Fig. 1 Flowchart showing the full methodology for extracting and quantifying hydrographs from the streamflow time series at each gauge. The yellow boxes produce a metrics database as an output. The Python script indicated by a red star, is detailed in the protocols.io that accompanies this paper. Data source: BoM, WaterNSW, ESRI and NSW River Styles. Green boxes and white boxes denote parts of the protocol that require manual intervention by a user and semi-automatic parts, respectively.

B. Input data preparation

Hierarchical structure of the hydrograph analysis protocol

Fig. 2 shows the hierarchical structure of the hydrograph analysis protocol presented in this study. It involves structured-based preparing, calculating, organising and saving data that captures different information about hydrological characteristics. This structure aims to provide a comprehensive and organised representation of metrics derived from hydrographs and geospatial data, allowing for detailed analysis and interpretation.

Fig 2. Hierarchical structure of the hydrograph analysis protocol. Data source: BoM, WaterNSW, ESRI and NSW River Styles.

Download the streamflow time series from BoM and WaterNSW.

The streamflow data at sub-1hour intervals is available from the Australian Bureau of Meteorology (BoM) (Fig 3) and WaterNSW 2023 (Fig 4) Open Access portals.

WaterNSW Website
Fig 3.  WaterNSW Website (6 December 2023).
BoM Website
Fig 4.  BoM Website (6 December 2023).

Remove the redundant data in the excel file of streamflow timeseries.

In different places and for different gauges, stage height data may come to a user in different formats. Therefore, setting up the input data excel spreadsheet to a standard format is necessary. For example, the streamflow data download from BoM and WaterNSW portals for NSW streams needs to be adjusted and filtered before importing into the Python code. The label of the first column and row (cell A1) should be ‘date’ and the second column first row (B1) should be ‘value’. All other redundant information should be removed from the excel file. Then, this file should be saved in .xlsx format. The date data interval is 1 hour and the unit of stage height is meters. The format of the date is dd/mm/yyyy hh:mm:ss. 

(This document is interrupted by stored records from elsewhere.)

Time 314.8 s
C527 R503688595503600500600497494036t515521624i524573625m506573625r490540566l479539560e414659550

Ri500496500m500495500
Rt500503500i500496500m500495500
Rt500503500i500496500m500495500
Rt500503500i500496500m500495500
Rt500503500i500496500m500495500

Fig 5.  The input streamflow data example

Specify the in-channel fresh, high flow and overbank flood stages at the study gauges.

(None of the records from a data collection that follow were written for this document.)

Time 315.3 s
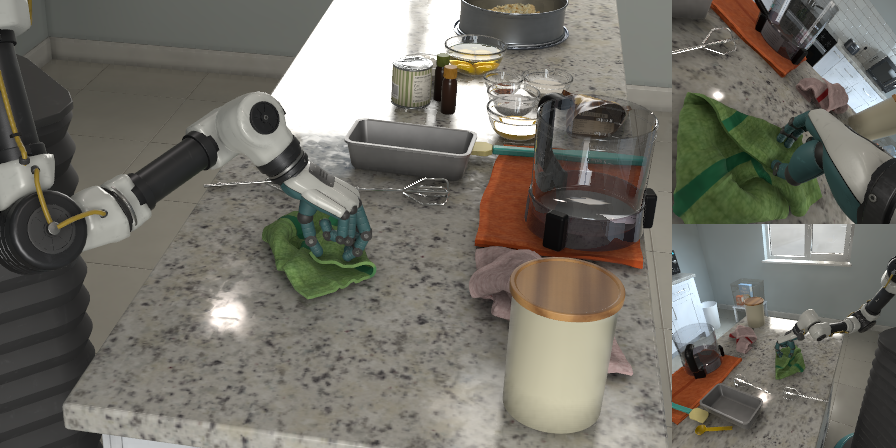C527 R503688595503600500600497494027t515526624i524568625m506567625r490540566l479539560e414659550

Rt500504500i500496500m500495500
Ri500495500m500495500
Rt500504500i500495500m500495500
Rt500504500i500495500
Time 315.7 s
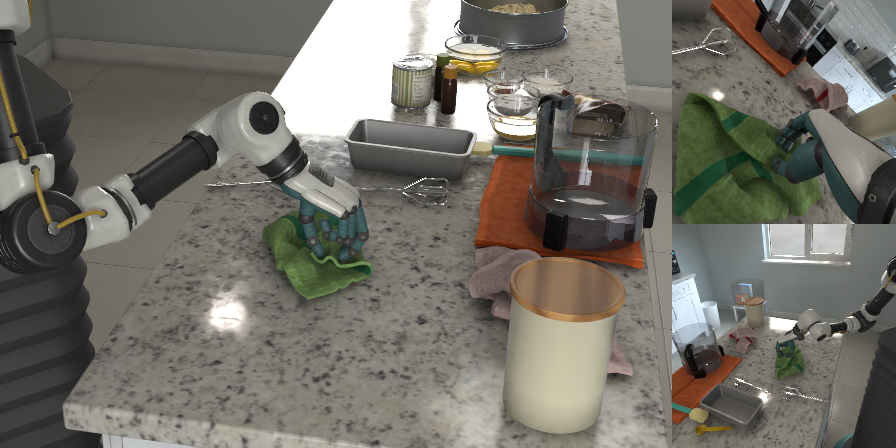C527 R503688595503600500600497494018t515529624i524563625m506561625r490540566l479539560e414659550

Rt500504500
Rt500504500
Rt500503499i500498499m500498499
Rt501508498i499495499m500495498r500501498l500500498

Hydrologists and river experts often classify flow stage heights into categories based on water level at each cross-section. This protocol runs on stage height hydrographs instead of discharge for several reasons including, greater data availability, ease of comparison across different streams, ease of visualisation, and to match to stakeholders’ experience in the field and emergency warnings that are issued during floods. Also, each river has a different morphology and therefore discharge or recurrence intervals for say a bankfull flow are not consistent across the landscape. Therefore, this protocol runs on three morphologically-defined flow and flood stages which can then be used to undertake like-with-like comparisons of flow and flood behaviour across catchments and regions. The three flow stages are: in-channel fresh, high flow and overbank flood. Table 1 shows definitions of different flow stages, and Fig 6 represents different flow thresholds at a conceptual cross-section.

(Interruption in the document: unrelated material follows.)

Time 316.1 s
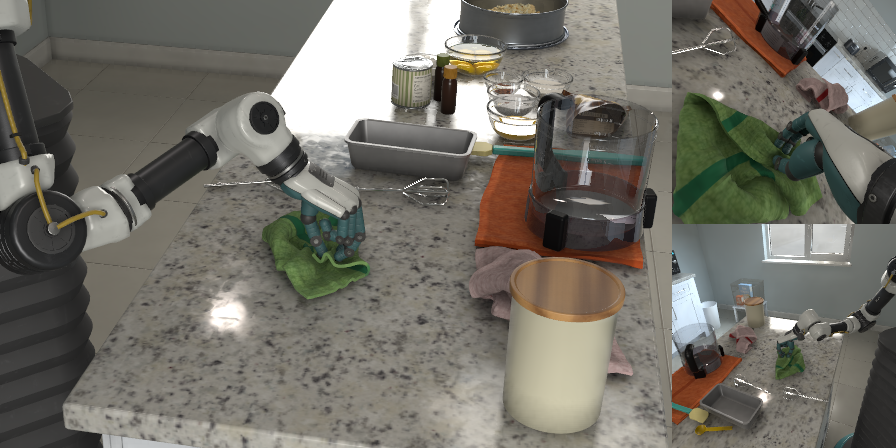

Flow stage classDefinition of the flow stage
Overbank floodA stage height that is 5% above the bankfull flow absolute threshold.
In-channel freshA stage height that is 95% higher than the low flow absolute threshold (7Q10) and 50% higher than the fresh flow absolute threshold (half bankfull stage height).
High flowA stage height that is 50% lower than the bankfull flow absolute threshold (top of the macrochannel bank) and 5% higher than this threshold.
Table 1. definitions of different flow stages (Arash et al., 2023)

Fig 6.  Schematic cross-section showing stage height thresholds and flow types used in this paper (Arash et al., 2023).

Determine the start and end time of flood hydrograph.

Preparation of other inputs include identification of the in-channel fresh, high flow and overbank flood stages at each gauge station and identification of the start time and end time of each flow or flood event of interest. The start time would typically be the onset of the precipitation event, which causes a rise in stage height. The end time normally indicates a return to base flow level. To identify the start and end times, flow record variability, local flow conditions and the purpose of study should be considered. In this study, 10 days was selected as the duration of flow and flood events. For ease, this is defined as 5 days back from the flow peak and 5 days forward from the flood peak (Fig 7).

Fig 7.  Illustration of the selection of duration of flow hydrographs.

C. Extraction and quantification of flow hydrographs from streamflow time series.

Introduction: 
Extract the in-channel fresh, high flow and overbank flood hydrographs by running a Python script, and calculate flow indicators (kurtosis, skewness and peak flow stage) for each flow hydrograph.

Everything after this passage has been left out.